Flash Forecast from Economists: Gold in These Numbers in December and March! - Coinleaks
Current Date:November 7, 2024

Flash Forecast from Economists: Gold in These Numbers in December and March!

Gold prices remained neutral again as hedge funds sought a new catalyst as the November rally slackened, according to the latest trading data from the Commodity Futures Trading Commission (CFTC). The yellow metal will post a sustained rally above $1,800 in the second half of 2023, according to TDS.

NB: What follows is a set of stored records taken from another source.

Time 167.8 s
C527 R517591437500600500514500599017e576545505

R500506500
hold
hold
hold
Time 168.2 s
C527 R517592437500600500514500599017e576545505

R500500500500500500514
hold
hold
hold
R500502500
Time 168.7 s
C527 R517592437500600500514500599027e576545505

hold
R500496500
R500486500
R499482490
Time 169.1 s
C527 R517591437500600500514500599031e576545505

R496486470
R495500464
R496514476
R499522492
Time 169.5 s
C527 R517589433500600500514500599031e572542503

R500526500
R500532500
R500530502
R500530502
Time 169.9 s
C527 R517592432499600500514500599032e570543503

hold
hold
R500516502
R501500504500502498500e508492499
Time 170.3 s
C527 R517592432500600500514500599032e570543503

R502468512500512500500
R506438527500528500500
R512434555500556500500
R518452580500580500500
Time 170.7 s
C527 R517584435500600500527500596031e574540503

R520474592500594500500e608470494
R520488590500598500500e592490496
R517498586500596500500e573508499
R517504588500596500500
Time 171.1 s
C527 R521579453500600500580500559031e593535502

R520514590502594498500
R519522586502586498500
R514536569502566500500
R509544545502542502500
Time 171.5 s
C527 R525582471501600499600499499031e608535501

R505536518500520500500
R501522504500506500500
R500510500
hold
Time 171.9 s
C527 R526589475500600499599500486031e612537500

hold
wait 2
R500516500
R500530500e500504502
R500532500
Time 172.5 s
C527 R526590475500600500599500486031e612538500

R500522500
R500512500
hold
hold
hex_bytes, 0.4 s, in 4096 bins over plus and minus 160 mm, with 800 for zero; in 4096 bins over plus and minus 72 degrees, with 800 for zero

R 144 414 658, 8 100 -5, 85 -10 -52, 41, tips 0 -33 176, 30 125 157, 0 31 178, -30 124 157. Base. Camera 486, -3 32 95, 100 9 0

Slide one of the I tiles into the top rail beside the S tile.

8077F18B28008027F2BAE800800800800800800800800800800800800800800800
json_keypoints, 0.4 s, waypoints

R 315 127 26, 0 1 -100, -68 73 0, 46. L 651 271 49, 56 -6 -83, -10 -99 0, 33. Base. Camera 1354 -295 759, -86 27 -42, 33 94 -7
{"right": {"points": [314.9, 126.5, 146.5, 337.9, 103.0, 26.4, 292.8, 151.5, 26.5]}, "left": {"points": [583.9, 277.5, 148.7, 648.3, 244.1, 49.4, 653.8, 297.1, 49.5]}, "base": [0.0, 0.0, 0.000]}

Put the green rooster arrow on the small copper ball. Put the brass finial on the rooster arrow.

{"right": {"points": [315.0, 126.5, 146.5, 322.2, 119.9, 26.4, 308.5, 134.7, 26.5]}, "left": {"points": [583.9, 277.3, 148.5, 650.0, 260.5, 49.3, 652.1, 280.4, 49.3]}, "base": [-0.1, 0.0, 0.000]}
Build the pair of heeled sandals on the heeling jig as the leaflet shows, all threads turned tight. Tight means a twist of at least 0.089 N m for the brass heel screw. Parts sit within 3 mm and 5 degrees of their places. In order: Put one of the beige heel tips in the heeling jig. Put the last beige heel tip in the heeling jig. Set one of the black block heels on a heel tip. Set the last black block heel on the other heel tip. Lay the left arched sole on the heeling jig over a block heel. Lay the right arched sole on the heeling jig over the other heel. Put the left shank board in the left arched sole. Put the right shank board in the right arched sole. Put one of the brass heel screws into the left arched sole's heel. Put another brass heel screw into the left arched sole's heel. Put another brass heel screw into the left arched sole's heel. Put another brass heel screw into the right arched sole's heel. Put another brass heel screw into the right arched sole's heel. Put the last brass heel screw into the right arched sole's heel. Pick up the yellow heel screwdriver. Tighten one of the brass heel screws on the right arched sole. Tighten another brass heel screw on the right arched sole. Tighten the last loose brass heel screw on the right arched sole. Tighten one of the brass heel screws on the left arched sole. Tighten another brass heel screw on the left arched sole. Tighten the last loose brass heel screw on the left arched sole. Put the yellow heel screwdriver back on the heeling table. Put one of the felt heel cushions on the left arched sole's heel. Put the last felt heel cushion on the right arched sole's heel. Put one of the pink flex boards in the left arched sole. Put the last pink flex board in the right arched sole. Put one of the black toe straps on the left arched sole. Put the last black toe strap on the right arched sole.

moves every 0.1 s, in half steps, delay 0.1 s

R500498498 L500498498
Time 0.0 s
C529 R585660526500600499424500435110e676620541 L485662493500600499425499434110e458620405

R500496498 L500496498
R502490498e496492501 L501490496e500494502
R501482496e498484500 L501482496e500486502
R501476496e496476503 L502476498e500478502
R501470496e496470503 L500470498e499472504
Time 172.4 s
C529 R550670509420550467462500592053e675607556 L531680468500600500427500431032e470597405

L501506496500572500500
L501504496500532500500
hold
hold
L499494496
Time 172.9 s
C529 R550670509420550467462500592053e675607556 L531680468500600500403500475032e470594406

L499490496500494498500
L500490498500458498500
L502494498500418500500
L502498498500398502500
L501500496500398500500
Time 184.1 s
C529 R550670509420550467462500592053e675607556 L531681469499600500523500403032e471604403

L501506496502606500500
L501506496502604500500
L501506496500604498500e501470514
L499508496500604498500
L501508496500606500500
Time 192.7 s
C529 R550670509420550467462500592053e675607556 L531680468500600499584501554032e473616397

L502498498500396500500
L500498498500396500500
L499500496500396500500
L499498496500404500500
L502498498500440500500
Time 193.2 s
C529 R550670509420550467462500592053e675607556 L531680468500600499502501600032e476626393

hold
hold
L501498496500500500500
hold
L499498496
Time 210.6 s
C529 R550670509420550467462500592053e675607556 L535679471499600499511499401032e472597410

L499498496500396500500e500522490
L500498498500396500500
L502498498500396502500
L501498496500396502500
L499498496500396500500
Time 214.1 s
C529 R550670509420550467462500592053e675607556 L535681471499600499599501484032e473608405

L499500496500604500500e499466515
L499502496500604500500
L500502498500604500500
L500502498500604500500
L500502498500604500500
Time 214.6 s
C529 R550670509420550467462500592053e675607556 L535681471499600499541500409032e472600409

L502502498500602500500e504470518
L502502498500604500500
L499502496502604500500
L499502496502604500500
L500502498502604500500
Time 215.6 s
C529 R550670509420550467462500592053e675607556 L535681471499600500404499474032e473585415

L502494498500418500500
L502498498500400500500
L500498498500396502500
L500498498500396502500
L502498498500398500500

“Gold has exhausted its recovery power”

Gold prices are flooding above $1,750 after nearly three weeks of short squeeze failed to push prices above $1,800. Gold futures for February were last traded at $1,766.20, up 0.62% on the day.

Meanwhile, the markets began to change their expectations regarding the US monetary policy. Also, markets expect the Federal Reserve to slow the pace of aggressive rate hikes. As a result of these developments, precious metal prices saw a sharp rise at the beginning of November. However, analysts state that the initial acceleration continues its normal course. John Reade, chief market strategist at the World Gold Council, comments:

Gold is trading around $1,755 this morning with a buy-sell spread of $0.30. The recovery, which took gold just below $1,800, has exhausted its strength with gold, which is currently between the 100 and 200-day MA. The RSI at 60 is also neutral.

“The message from the Fed is that rates will stay higher for longer”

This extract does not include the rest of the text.